Motivating Without Losing It

As a coach at any level you want to be able to get your message and point across to all of the players that you coach. You spend countless hours preparing for your team’s practices and games. We all want our players to be as invested and dialed in to the task at hand like we are, but that is not a reality for all players.

Sometimes players will underachieve or not give the effort that you expect them to. The first thing that comes to mind is to scream and yell at the top of our lungs to get your point across to them to voice your frustration with them. This tactic more often than not came from the coach that you played or worked for while coming up in the ranks of coaching.

The coaches that I grew up playing for or spending time with were mostly all screamers. It was a trait that I adopted in my coaching for most of my jobs in basketball. It was something that I found to be acceptable because that’s all I knew . I thought that a player will never get your point without getting in their face and screaming at them calling them every name in the book.

When working camps in the summer, or coaching JV, or even working with college/NBA players in the off season yelling was always the answer for some reason. I thought that they really got the point if you screamed, not knowing that players mostly lose respect for you or shut you off at some point. Common sense should have told me this a long time ago, but it didn’t reach my brain until a few years ago.

The best thing that you can do to get through to your players is to take the time to talk and get to know them. Connecting to your players and getting their views on different topics in basketball can be a great help to you. That is something that I adopted early in my coaching career and it has helped me get through to them.
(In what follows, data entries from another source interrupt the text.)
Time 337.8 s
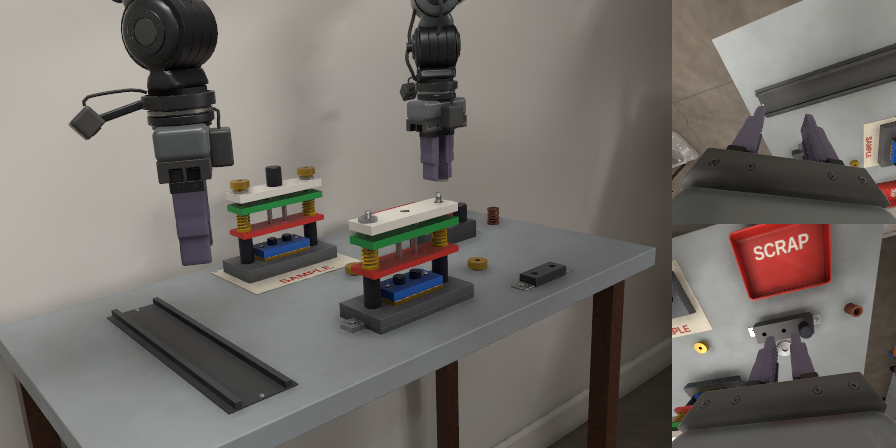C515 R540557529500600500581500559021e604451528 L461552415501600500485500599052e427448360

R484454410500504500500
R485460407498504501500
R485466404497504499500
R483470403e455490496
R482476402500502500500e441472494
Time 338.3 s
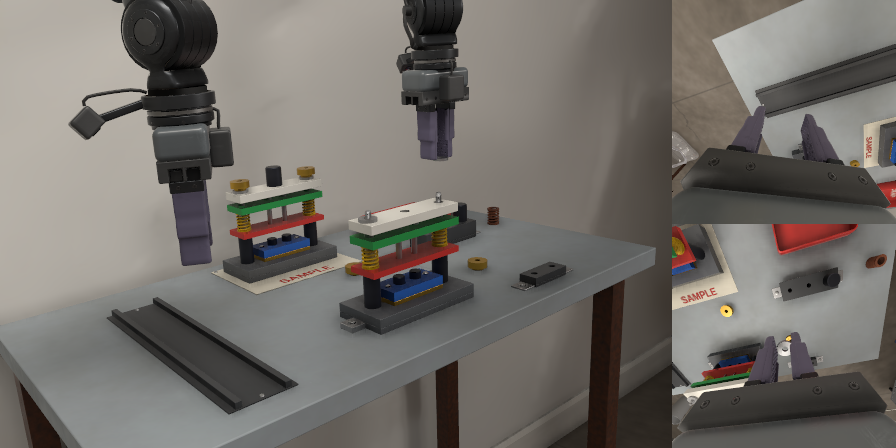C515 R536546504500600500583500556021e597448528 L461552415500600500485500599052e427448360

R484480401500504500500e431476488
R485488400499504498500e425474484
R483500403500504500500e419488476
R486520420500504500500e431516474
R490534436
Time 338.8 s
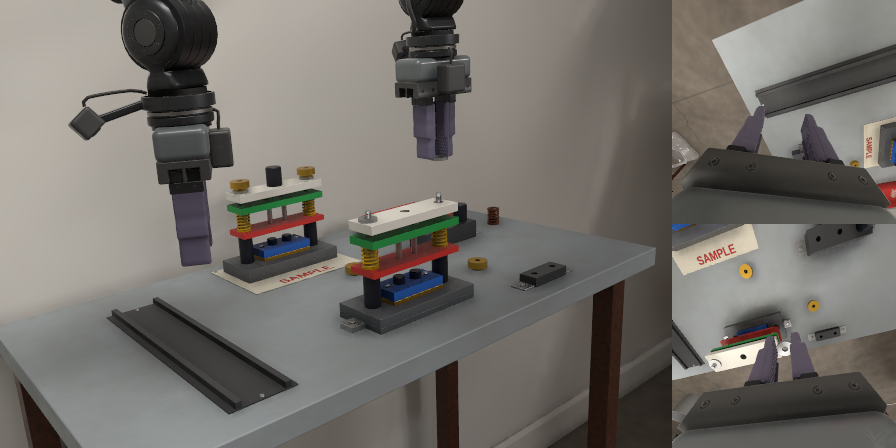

I ask them every question in the book to help get better presence with not only them but any player that works with me.

As a coach you control a lot of aspects of your team. The number one thing that you control is who plays and who doesn’t. Playing time is the lifeblood of any player and when you take that away from them they have very few options, but to do things your way. You can’t bench players for every mistake or every deficiency that they may have. Every player will make mistakes, like you they are human. Don’t ever think that you can coach a player to be perfect as that player doesn’t exist.

I think effort across the board from your best players to your worst should be judged the same. Respect to the team players/coaches again should be universal. There should be rules that are black and white that your team lives by. You need to draw the line in the sand that these rules can’t be bent or broken or their will be consequences. Yes, you can run guys and put them on the line, but just like yelling at them that will only go so far.
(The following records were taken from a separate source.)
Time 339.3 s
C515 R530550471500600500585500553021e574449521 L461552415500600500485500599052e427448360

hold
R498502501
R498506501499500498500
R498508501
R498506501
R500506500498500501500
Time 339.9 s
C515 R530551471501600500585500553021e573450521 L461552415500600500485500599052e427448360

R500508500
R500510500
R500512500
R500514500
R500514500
By using the tactic of sitting players, you have to understand a few things. First off you have to be willing to do this to all of your players. You can’t just do this for the players who come off the bench from top to bottom this has to apply. Secondly sitting players for missing shots will never get anything accomplished. As long as they are playing within their role, giving effort, and playing unselfishly sitting them shouldn’t apply. Here are some of the reasons to sit players.

1.) Not giving effort

2.) Playing outside of their role

3.) Being Selfish on the court, not contributing to winning

4.) Not knowing plays

5.) Any sign of disrespect to teammates and staff

6.) Not playing on both ends of the court

There are times where coaches will have to lose their cool during certain situations. I think it’s human nature to get upset by a lack of effort etc. It’s good for players to know and understand when you are frustrated with their play, but pick your spots and don’t make it an every day thing. In the end we are all teachers and players need to be taught.

We have all heard the phrase treat people the way you want t be taught. It’s amusing to me to interact with coaches that scream, yell, and go nuts. They all want to lose their cool with players, but HATE when people are confrontation with them. No one wants to be cussed out on a regular basis. We want to be treated with respect and the same should be for your players.

In the end 99.9% of the players that are out there aren’t making the Professional ranks. They are kids that are going to graduate high school/ college and go into the real world. Make their experience with you a positive one that are taught life lessons and how to compete. I think your most important teaching points to any player that you coach is respecting authority, preparing for competition, and to be an unselfish person willing to help others.

Don’t be that coach that players hate to be around and are afraid to make mistakes with. Be that coach that players want to learn from and will be fair to the whole team. In the end teach them how to get better and how to compete. If they are on your page reward them with opportunity, if they are not on your page reward them with the bench. Both will be great teaching points that will teach them the most important point.. NO PLAYER IS BIGGER THAN THE TEAM.